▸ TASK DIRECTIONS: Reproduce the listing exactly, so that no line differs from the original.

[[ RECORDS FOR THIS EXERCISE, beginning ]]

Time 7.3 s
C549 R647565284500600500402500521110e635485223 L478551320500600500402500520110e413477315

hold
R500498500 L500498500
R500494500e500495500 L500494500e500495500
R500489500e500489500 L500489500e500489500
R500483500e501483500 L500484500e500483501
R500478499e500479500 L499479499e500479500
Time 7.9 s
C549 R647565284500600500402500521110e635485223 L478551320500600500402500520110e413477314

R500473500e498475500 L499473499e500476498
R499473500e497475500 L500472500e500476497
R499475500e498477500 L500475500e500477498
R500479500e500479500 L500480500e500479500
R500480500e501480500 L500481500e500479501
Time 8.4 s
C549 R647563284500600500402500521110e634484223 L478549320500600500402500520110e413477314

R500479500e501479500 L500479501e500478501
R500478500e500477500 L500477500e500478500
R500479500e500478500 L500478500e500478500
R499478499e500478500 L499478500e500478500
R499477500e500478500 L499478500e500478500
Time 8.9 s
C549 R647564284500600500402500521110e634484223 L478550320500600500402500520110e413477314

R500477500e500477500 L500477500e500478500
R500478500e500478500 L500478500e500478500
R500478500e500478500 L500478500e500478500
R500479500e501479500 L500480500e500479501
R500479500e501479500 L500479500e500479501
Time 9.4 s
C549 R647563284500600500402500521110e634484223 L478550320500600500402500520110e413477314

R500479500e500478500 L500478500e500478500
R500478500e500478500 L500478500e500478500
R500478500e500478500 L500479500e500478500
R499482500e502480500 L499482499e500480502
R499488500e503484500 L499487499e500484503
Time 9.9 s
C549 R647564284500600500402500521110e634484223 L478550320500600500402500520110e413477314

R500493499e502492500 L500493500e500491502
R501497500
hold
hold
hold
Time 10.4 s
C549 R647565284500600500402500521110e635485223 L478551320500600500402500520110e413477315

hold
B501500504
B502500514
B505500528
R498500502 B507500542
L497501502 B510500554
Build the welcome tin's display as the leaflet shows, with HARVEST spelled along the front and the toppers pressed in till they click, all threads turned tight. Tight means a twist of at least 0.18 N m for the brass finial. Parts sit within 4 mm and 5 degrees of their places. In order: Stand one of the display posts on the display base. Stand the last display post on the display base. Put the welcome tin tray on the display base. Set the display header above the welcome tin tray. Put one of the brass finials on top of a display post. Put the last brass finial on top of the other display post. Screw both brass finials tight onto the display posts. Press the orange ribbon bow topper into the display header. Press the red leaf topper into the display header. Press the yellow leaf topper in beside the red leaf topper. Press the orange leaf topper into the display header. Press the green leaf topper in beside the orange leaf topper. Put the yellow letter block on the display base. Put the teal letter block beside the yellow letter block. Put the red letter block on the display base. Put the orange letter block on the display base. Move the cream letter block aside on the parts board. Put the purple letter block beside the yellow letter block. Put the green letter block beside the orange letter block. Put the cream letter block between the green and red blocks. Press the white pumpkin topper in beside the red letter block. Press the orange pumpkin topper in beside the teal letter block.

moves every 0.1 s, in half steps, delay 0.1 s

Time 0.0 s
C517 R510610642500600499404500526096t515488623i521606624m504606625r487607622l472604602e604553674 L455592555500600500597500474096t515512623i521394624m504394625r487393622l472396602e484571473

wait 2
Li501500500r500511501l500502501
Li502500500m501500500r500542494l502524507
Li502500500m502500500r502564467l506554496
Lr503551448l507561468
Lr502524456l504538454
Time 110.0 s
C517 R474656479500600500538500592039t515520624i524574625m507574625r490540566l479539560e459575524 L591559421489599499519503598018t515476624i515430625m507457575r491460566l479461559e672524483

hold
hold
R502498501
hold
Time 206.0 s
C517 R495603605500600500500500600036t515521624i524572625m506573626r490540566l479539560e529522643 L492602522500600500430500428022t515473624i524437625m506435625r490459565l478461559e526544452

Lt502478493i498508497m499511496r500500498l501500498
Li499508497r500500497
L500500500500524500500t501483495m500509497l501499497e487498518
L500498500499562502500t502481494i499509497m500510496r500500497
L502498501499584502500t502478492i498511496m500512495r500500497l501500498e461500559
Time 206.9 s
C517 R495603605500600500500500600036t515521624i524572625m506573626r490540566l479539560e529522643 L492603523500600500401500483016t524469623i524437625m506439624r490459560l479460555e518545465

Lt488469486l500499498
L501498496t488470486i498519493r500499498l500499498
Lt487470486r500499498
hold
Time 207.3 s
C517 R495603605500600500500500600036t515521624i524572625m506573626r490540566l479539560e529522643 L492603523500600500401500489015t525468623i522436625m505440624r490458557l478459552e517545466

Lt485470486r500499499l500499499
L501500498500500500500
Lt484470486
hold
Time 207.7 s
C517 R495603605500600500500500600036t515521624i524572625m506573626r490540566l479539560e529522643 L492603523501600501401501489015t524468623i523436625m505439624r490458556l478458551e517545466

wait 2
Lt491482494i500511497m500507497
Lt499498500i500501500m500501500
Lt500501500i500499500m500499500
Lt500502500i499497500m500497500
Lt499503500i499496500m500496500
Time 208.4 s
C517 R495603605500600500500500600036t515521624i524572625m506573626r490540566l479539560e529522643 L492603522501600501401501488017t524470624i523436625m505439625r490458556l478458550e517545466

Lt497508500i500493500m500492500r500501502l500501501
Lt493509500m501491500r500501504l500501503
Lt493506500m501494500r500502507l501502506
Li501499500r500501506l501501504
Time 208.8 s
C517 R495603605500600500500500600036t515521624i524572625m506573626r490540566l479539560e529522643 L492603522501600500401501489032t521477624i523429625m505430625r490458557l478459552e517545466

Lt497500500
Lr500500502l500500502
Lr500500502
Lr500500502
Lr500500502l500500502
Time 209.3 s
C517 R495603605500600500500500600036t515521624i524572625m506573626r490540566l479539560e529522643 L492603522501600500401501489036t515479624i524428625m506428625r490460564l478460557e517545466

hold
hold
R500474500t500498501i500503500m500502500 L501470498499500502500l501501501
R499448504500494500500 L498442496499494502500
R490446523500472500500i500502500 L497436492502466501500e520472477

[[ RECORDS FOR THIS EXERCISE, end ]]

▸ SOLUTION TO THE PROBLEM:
Time 7.3 s
C549 R647565284500600500402500521110e635485223 L478551320500600500402500520110e413477315

hold
R500498500 L500498500
R500494500e500495500 L500494500e500495500
R500489500e500489500 L500489500e500489500
R500483500e501483500 L500484500e500483501
R500478499e500479500 L499479499e500479500
Time 7.9 s
C549 R647565284500600500402500521110e635485223 L478551320500600500402500520110e413477314

R500473500e498475500 L499473499e500476498
R499473500e497475500 L500472500e500476497
R499475500e498477500 L500475500e500477498
R500479500e500479500 L500480500e500479500
R500480500e501480500 L500481500e500479501
Time 8.4 s
C549 R647563284500600500402500521110e634484223 L478549320500600500402500520110e413477314

R500479500e501479500 L500479501e500478501
R500478500e500477500 L500477500e500478500
R500479500e500478500 L500478500e500478500
R499478499e500478500 L499478500e500478500
R499477500e500478500 L499478500e500478500
Time 8.9 s
C549 R647564284500600500402500521110e634484223 L478550320500600500402500520110e413477314

R500477500e500477500 L500477500e500478500
R500478500e500478500 L500478500e500478500
R500478500e500478500 L500478500e500478500
R500479500e501479500 L500480500e500479501
R500479500e501479500 L500479500e500479501
Time 9.4 s
C549 R647563284500600500402500521110e634484223 L478550320500600500402500520110e413477314

R500479500e500478500 L500478500e500478500
R500478500e500478500 L500478500e500478500
R500478500e500478500 L500479500e500478500
R499482500e502480500 L499482499e500480502
R499488500e503484500 L499487499e500484503
Time 9.9 s
C549 R647564284500600500402500521110e634484223 L478550320500600500402500520110e413477314

R500493499e502492500 L500493500e500491502
R501497500
hold
hold
hold
Time 10.4 s
C549 R647565284500600500402500521110e635485223 L478551320500600500402500520110e413477315

hold
B501500504
B502500514
B505500528
R498500502 B507500542
L497501502 B510500554
Build the welcome tin's display as the leaflet shows, with HARVEST spelled along the front and the toppers pressed in till they click, all threads turned tight. Tight means a twist of at least 0.18 N m for the brass finial. Parts sit within 4 mm and 5 degrees of their places. In order: Stand one of the display posts on the display base. Stand the last display post on the display base. Put the welcome tin tray on the display base. Set the display header above the welcome tin tray. Put one of the brass finials on top of a display post. Put the last brass finial on top of the other display post. Screw both brass finials tight onto the display posts. Press the orange ribbon bow topper into the display header. Press the red leaf topper into the display header. Press the yellow leaf topper in beside the red leaf topper. Press the orange leaf topper into the display header. Press the green leaf topper in beside the orange leaf topper. Put the yellow letter block on the display base. Put the teal letter block beside the yellow letter block. Put the red letter block on the display base. Put the orange letter block on the display base. Move the cream letter block aside on the parts board. Put the purple letter block beside the yellow letter block. Put the green letter block beside the orange letter block. Put the cream letter block between the green and red blocks. Press the white pumpkin topper in beside the red letter block. Press the orange pumpkin topper in beside the teal letter block.

moves every 0.1 s, in half steps, delay 0.1 s

Time 0.0 s
C517 R510610642500600499404500526096t515488623i521606624m504606625r487607622l472604602e604553674 L455592555500600500597500474096t515512623i521394624m504394625r487393622l472396602e484571473

wait 2
Li501500500r500511501l500502501
Li502500500m501500500r500542494l502524507
Li502500500m502500500r502564467l506554496
Lr503551448l507561468
Lr502524456l504538454
Time 110.0 s
C517 R474656479500600500538500592039t515520624i524574625m507574625r490540566l479539560e459575524 L591559421489599499519503598018t515476624i515430625m507457575r491460566l479461559e672524483

hold
hold
R502498501
hold
Time 206.0 s
C517 R495603605500600500500500600036t515521624i524572625m506573626r490540566l479539560e529522643 L492602522500600500430500428022t515473624i524437625m506435625r490459565l478461559e526544452

Lt502478493i498508497m499511496r500500498l501500498
Li499508497r500500497
L500500500500524500500t501483495m500509497l501499497e487498518
L500498500499562502500t502481494i499509497m500510496r500500497
L502498501499584502500t502478492i498511496m500512495r500500497l501500498e461500559
Time 206.9 s
C517 R495603605500600500500500600036t515521624i524572625m506573626r490540566l479539560e529522643 L492603523500600500401500483016t524469623i524437625m506439624r490459560l479460555e518545465

Lt488469486l500499498
L501498496t488470486i498519493r500499498l500499498
Lt487470486r500499498
hold
Time 207.3 s
C517 R495603605500600500500500600036t515521624i524572625m506573626r490540566l479539560e529522643 L492603523500600500401500489015t525468623i522436625m505440624r490458557l478459552e517545466

Lt485470486r500499499l500499499
L501500498500500500500
Lt484470486
hold
Time 207.7 s
C517 R495603605500600500500500600036t515521624i524572625m506573626r490540566l479539560e529522643 L492603523501600501401501489015t524468623i523436625m505439624r490458556l478458551e517545466

wait 2
Lt491482494i500511497m500507497
Lt499498500i500501500m500501500
Lt500501500i500499500m500499500
Lt500502500i499497500m500497500
Lt499503500i499496500m500496500
Time 208.4 s
C517 R495603605500600500500500600036t515521624i524572625m506573626r490540566l479539560e529522643 L492603522501600501401501488017t524470624i523436625m505439625r490458556l478458550e517545466

Lt497508500i500493500m500492500r500501502l500501501
Lt493509500m501491500r500501504l500501503
Lt493506500m501494500r500502507l501502506
Li501499500r500501506l501501504
Time 208.8 s
C517 R495603605500600500500500600036t515521624i524572625m506573626r490540566l479539560e529522643 L492603522501600500401501489032t521477624i523429625m505430625r490458557l478459552e517545466

Lt497500500
Lr500500502l500500502
Lr500500502
Lr500500502
Lr500500502l500500502
Time 209.3 s
C517 R495603605500600500500500600036t515521624i524572625m506573626r490540566l479539560e529522643 L492603522501600500401501489036t515479624i524428625m506428625r490460564l478460557e517545466

hold
hold
R500474500t500498501i500503500m500502500 L501470498499500502500l501501501
R499448504500494500500 L498442496499494502500
R490446523500472500500i500502500 L497436492502466501500e520472477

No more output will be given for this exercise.